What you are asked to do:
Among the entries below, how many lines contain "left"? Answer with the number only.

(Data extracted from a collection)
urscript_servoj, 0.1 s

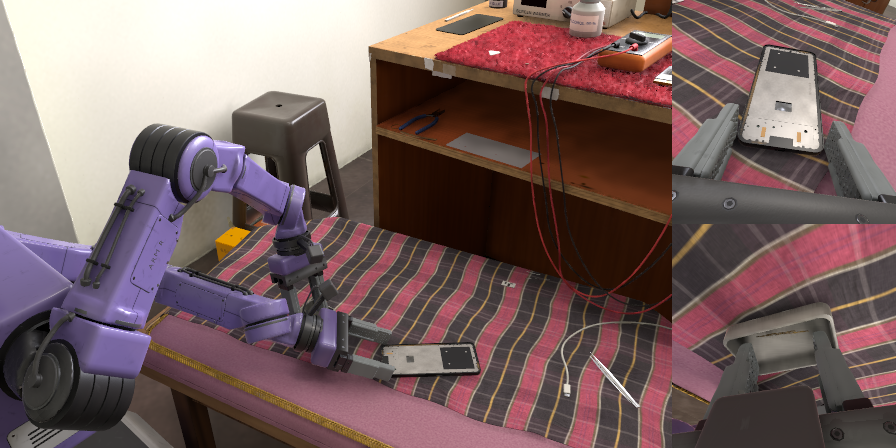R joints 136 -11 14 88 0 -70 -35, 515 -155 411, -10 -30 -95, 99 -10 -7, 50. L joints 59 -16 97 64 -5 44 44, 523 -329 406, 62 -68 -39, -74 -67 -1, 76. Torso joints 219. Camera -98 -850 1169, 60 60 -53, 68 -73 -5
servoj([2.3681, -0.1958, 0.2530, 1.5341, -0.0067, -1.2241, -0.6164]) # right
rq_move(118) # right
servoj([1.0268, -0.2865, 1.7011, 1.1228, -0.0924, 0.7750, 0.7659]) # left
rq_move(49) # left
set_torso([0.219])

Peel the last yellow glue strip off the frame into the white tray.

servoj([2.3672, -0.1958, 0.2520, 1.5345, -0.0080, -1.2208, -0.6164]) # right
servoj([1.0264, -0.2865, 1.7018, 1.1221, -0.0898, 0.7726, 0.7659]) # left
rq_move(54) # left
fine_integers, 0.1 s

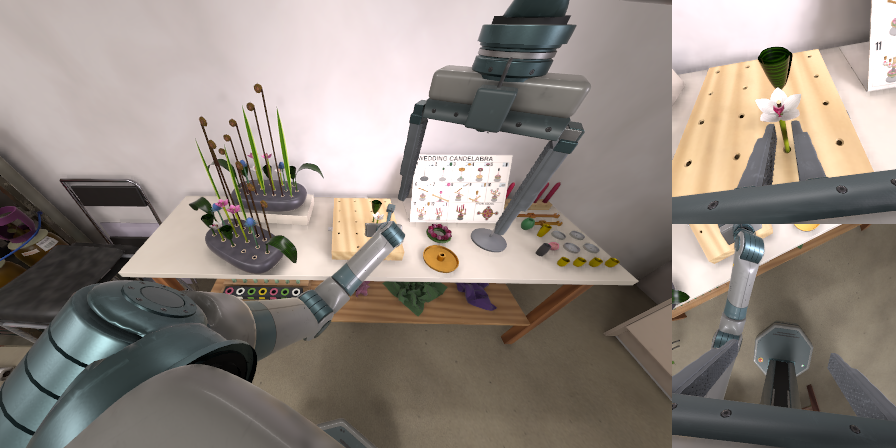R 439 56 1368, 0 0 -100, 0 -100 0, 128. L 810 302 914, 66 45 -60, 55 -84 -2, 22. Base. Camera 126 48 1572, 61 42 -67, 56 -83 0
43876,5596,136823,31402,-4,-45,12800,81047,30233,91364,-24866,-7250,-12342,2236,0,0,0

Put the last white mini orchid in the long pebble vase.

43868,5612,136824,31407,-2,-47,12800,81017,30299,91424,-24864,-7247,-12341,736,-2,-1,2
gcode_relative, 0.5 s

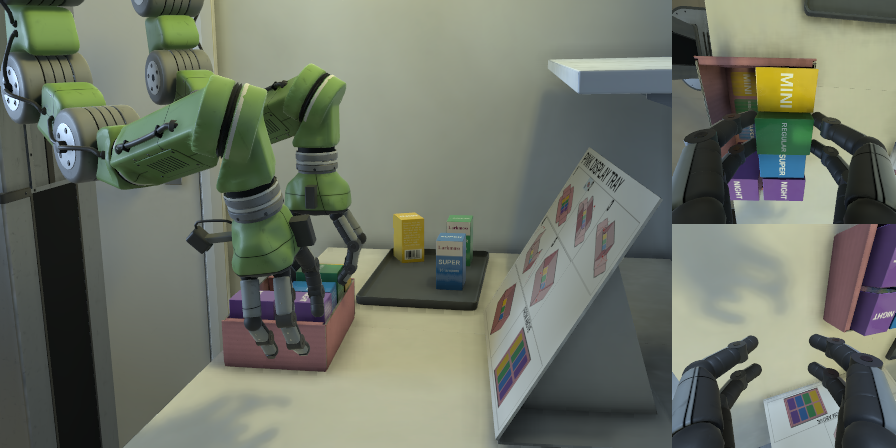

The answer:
4